Thunder Bay City Council and its municipal administrative apparatus seems to have embarked on its Roman imperial phase with respect to community relations with its taxpayer base. In response to those who provided input ( my input here ) on the 105 Junot Avenue South Rezoning application and following the October 21st decision to uphold the rezoning in a 7-5 vote, the Office of the City Clerk provided a Notice of Passing decree that begins as follows:
“The Thunder Bay City Council passed By-law 94/2019 on the 21st day of October 2019, under Section 34 of the Planning Act, R.S.O. 1990 as amended.
Public comment has been received and considered and had no effect on Council’s Decision as the application is consistent with all relevant planning legislation and represents good planning.”
I suppose all that was missing at the end of this statement was a simple “All Hail the Glory of the Emperor” to convey the full message of conquest and victory. The implied message seems to be that any resistance to the edicts of City Council is futile and has no effect. Whatever is decided is consistent, represents good planning, and the final collective decision is ultimately infallible.

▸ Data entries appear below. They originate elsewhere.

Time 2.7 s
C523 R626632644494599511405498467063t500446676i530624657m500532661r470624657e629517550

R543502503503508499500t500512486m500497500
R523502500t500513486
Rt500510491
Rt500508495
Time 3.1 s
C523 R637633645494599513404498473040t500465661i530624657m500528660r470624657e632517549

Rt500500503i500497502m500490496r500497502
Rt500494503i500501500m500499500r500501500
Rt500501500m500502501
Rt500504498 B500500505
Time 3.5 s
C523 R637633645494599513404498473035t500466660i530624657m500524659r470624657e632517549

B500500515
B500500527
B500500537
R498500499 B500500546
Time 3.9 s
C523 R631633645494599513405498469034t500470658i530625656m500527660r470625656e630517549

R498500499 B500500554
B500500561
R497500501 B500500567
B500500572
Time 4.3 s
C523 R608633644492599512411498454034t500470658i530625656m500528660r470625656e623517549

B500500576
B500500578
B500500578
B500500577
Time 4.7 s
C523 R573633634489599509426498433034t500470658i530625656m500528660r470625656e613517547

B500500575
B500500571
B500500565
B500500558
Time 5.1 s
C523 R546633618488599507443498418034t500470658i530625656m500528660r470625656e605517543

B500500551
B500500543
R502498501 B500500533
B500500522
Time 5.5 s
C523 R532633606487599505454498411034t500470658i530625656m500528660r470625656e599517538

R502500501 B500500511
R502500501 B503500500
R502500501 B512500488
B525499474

The entire public drama and division over 105 Junot was amplified by The City of Thunder Bay because they encouraged the Ontario Aboriginal Housing Corporation to expand the scale of the transitional project from 20 to 58 beds to “maximize” the use of the site which one suspects probably really means greater property tax revenues for the City - assuming that the OAHC pays property taxes. A smaller scale facility more in keeping with other such projects around the province would have been more suitable given the many concerns raised by residents in the area and generated less discord.

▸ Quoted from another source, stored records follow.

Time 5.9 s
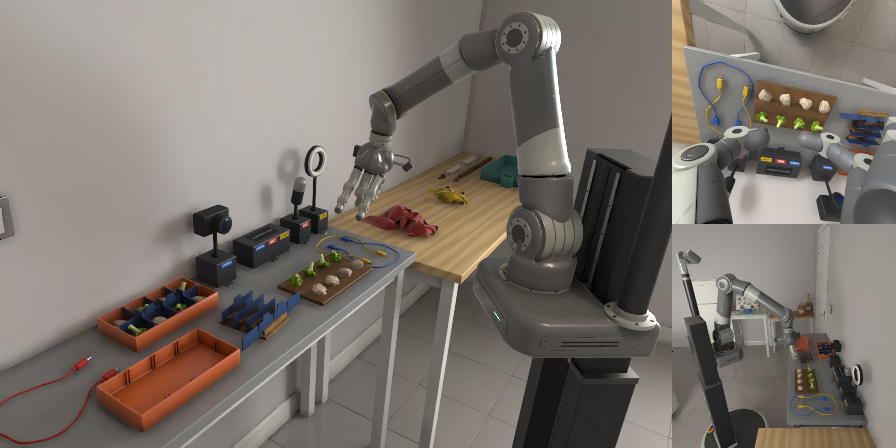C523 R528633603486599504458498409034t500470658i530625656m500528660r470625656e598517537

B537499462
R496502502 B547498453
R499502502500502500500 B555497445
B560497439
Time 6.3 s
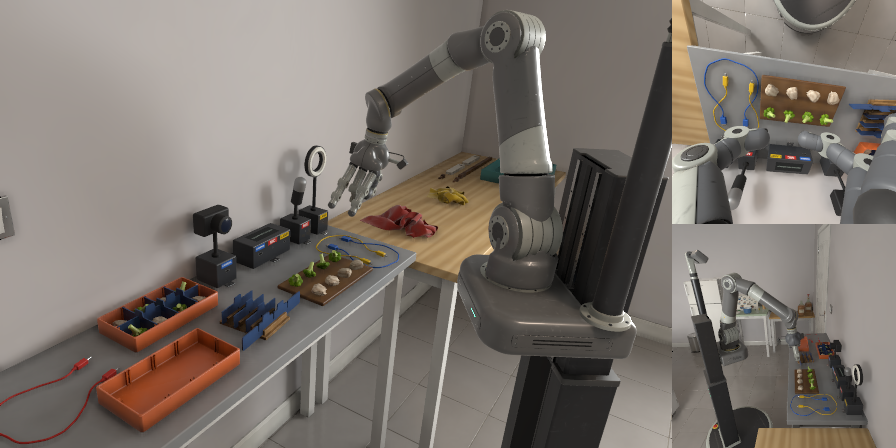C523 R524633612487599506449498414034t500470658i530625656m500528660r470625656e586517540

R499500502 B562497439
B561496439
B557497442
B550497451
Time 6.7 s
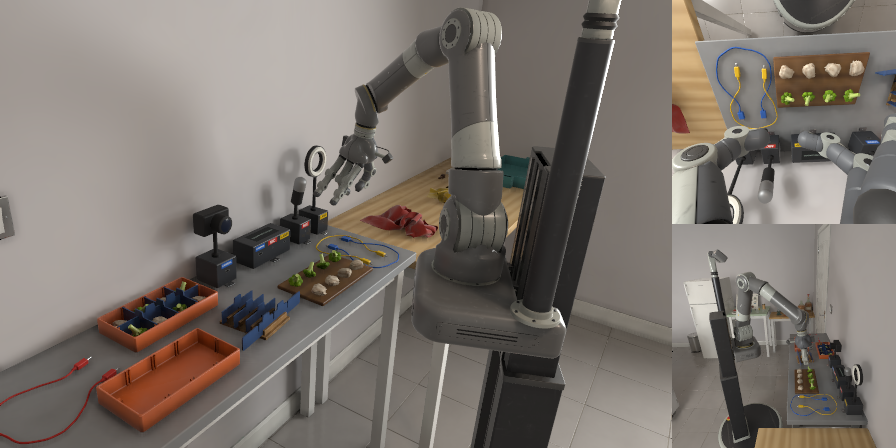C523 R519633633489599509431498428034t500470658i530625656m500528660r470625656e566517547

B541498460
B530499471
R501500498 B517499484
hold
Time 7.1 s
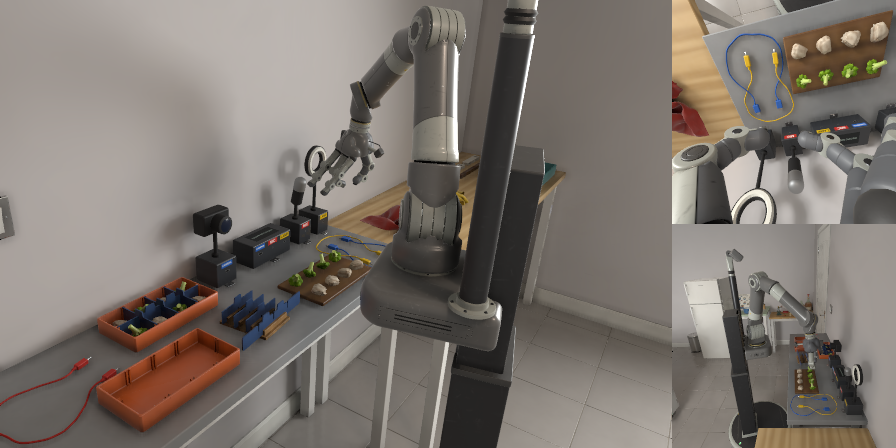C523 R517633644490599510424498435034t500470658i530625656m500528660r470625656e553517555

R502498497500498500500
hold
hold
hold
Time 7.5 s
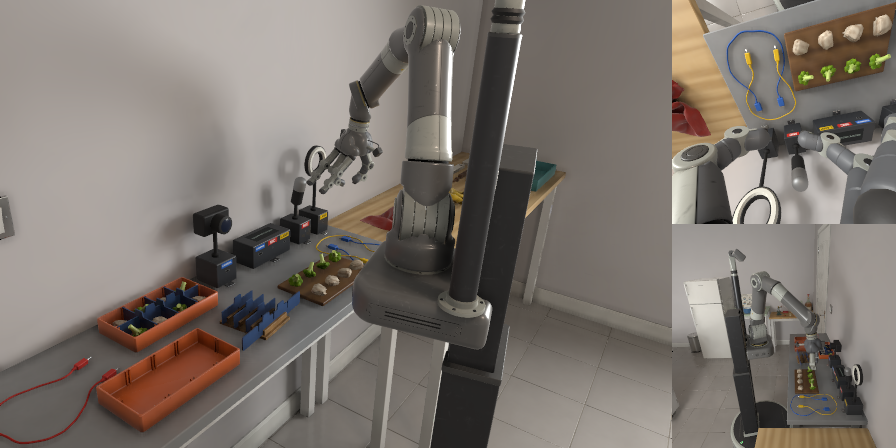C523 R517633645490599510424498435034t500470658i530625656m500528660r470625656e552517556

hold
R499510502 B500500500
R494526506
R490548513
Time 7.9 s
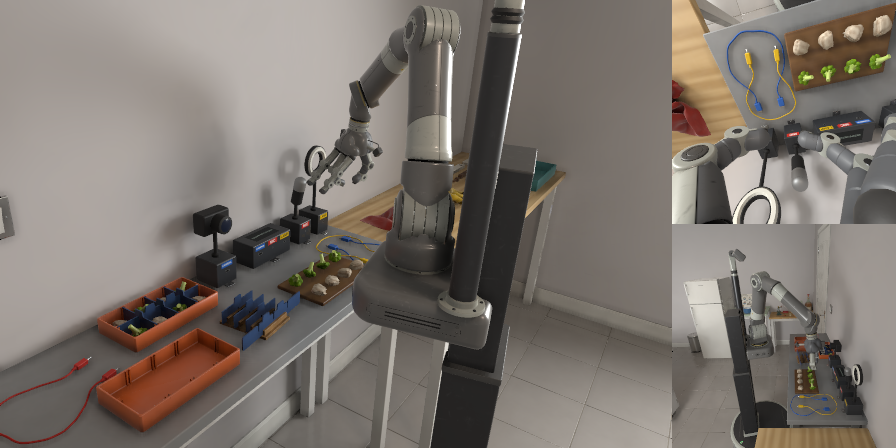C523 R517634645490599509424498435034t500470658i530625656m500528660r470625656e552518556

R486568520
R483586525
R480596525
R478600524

Unfortunately, the Aboriginal Housing Corporation was caught in the middle of this unfortunate situation and making it into an emotional issue that attracted the attention of the Globe and Mail did not serve anyone’s long-term interests. What the City of Thunder Bay should have done in response to the input received was return to the original proposal of 20-beds but that would have required actually listening and accepting at least some of the arguments made by those who presented their concerns. Really, how can a facility approved on a much larger 58-bed scale in a neighborhood with the social and crime issues that were raised be “good planning?"
In the end, it is water off a duck’s back because many members of council believe they have been annointed as “progressive” thinkers who love their community. The strength of their love means that they are doing good and therefore the ends always justify the means. If that means tacitly implying that opponents to their good works are insensitive to poverty or diversity, then so be it. They constantly solicit input from constituents but listen through a set of political noise cancelling headphones so that the discordant notes from any input not coinciding with their vision of fighting social and economic injustice is politely filtered out.
Those in Thunder Bay who uncritically champion all social injustice issues with unquestioned fervour and feel they have the ear of City Council and its municipal-corporate apparatus should be cautious. In the end, any dispensed progressive works are to be accepted on The City’s terms because they know what is best for you. Take the example of Dease Pool as a case in point. Here, a long-standing community pool in what is considered a disadvantaged neighborhood was closed because it was old and needed substantial and expensive renovations. There is continuing opposition to the closure but The City forges ahead.
The proposed new draft plan (available here) will essentially replace the pool area with a tennis court and a community garden. Given that swimming pools accommodate a greater and more diverse number of users than a single tennis court, it seems like an oddly elitist rather than progressive use for the site. However, consciences will be soothed with a multi-user community garden – which also atones for the environmental sin of an asphalt surface on the tennis court. If all this redevelopment was designed to somehow deal with the rising costs of an old and aging pool, those of us with a more fiscally conservative bent could be understanding. However, this will still cost a lot of money and in the end not fully serve the needs of the area.
As for the money that will be spent, it does not seem to matter because a “progressive” council that wants to do great things will simply raise the tax rates on its residents - who by the way are now responsible for the lion’s share of property tax revenue given the declining industrial and commercial base. Be prepared this year for an initial budget proposal that stakes out a high increase in the tax levy. This will be blamed on the provincial government who, being conservative rather than progressive, are the source of all fiscal evil. After a cleansing public ritual of debate and input of appropriate length, The City will then retreat to an increase of between 3 and 4 percent thereby demonstrating that it is both fiscally responsible and generous in matters of expenditure.
We should not complain too much. We elected them.